Conflicting Normality Tests

Question

I have been trying to establish whether I could model my data, a set of 90 observations, using the normal distribution. I have tried the Shapiro-Wilk and the Anderson-Darling tests but each came back with a different result.

Anderson-Darling normality test

data: x A = 0.6994, p-value = 0.06555

Shapiro-Wilk normality test

data: x W = 0.9645, p-value = 0.0154

If we are to use the strong 1% significance level, the null of normality cannot be rejected in either case. Using the 5% size, however, we see that the SW test rejects the null while the AD one narrowly accepts it.

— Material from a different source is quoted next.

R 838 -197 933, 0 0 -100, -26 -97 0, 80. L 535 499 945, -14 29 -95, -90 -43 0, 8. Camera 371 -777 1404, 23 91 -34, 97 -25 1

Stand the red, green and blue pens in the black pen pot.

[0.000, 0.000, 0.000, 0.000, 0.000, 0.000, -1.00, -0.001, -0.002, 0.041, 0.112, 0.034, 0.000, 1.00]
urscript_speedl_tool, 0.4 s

The results are conflicting and I do not know on which to place my trust. If I knew the power of each test, I could make up my mind so is there perhaps a way to obtain the power functions in R? The Normal distribution is easy to work with and it would make sense in my case seeing that my observations are test scores but I do not want to make farfetched assumptions.

I also have to say that personally, I am not convinced that the underlying distribution is normal. Please take a look at the histogram below, upon which I have fitted a normal distribution with the same mean and standard deviation.

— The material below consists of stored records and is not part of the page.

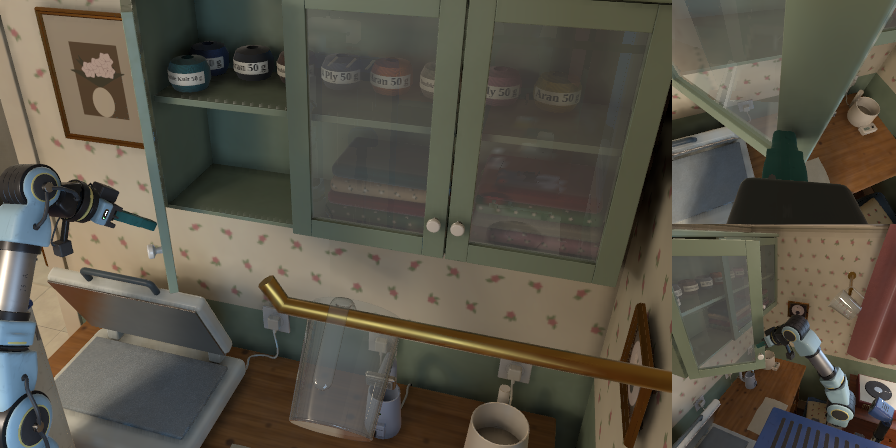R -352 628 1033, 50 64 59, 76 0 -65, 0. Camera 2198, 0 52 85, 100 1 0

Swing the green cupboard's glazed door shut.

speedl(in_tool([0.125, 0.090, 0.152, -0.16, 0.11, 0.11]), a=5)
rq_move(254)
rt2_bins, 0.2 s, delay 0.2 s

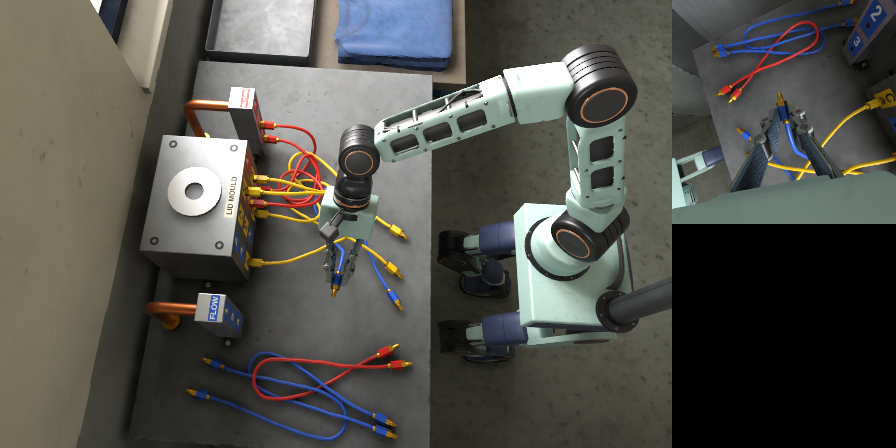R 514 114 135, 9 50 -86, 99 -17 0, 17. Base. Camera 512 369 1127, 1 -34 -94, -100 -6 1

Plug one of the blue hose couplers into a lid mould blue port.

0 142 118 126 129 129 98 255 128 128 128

enter image description here

It does not seem to be a good match. Below is the normal qq plot:

enter image description here

There is a hint of linearity but there are also a lot of outliers. As far as I know, the Shapiro-Wilk test is based on order statistics and it does not support the normality hypothesis.

If we were to reject the normality of my data, then what would be an acceptable distribution here? Note that we are looking for a negatively skewed one.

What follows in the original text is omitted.